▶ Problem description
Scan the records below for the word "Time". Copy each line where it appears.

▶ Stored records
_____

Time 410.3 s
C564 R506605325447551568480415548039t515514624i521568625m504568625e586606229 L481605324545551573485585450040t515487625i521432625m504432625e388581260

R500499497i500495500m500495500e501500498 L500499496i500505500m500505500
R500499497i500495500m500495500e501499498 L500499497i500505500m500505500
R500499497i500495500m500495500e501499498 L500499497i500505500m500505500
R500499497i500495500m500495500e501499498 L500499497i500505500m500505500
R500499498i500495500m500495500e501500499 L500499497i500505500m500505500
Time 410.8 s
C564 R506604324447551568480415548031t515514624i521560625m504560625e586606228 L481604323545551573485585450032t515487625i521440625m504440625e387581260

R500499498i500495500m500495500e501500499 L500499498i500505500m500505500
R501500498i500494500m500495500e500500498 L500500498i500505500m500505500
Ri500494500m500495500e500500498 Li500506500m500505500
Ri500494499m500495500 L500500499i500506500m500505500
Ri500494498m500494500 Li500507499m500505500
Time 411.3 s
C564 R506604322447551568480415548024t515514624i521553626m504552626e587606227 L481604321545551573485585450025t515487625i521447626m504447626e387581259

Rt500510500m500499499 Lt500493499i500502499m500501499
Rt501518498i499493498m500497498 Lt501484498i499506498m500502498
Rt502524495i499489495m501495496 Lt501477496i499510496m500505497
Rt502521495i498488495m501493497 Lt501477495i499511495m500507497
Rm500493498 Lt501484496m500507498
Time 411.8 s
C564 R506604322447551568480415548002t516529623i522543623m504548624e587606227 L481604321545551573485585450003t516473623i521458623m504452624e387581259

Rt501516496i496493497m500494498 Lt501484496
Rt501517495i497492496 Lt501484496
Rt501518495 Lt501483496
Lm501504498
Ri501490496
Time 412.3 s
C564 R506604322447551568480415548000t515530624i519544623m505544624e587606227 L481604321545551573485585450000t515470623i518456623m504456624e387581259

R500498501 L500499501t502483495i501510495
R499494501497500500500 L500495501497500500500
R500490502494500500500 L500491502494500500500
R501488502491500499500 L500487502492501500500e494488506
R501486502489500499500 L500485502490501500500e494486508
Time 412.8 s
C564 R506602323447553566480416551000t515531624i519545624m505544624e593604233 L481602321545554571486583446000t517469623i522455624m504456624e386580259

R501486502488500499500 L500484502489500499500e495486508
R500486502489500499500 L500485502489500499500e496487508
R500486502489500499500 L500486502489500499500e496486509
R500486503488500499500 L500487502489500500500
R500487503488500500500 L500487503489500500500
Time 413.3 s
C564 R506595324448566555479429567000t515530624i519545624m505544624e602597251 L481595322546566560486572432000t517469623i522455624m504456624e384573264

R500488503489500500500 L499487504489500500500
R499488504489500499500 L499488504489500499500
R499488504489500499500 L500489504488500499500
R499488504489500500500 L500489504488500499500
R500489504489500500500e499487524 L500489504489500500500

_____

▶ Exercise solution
Time 410.3 s
Time 410.8 s
Time 411.3 s
Time 411.8 s
Time 412.3 s
Time 412.8 s
Time 413.3 s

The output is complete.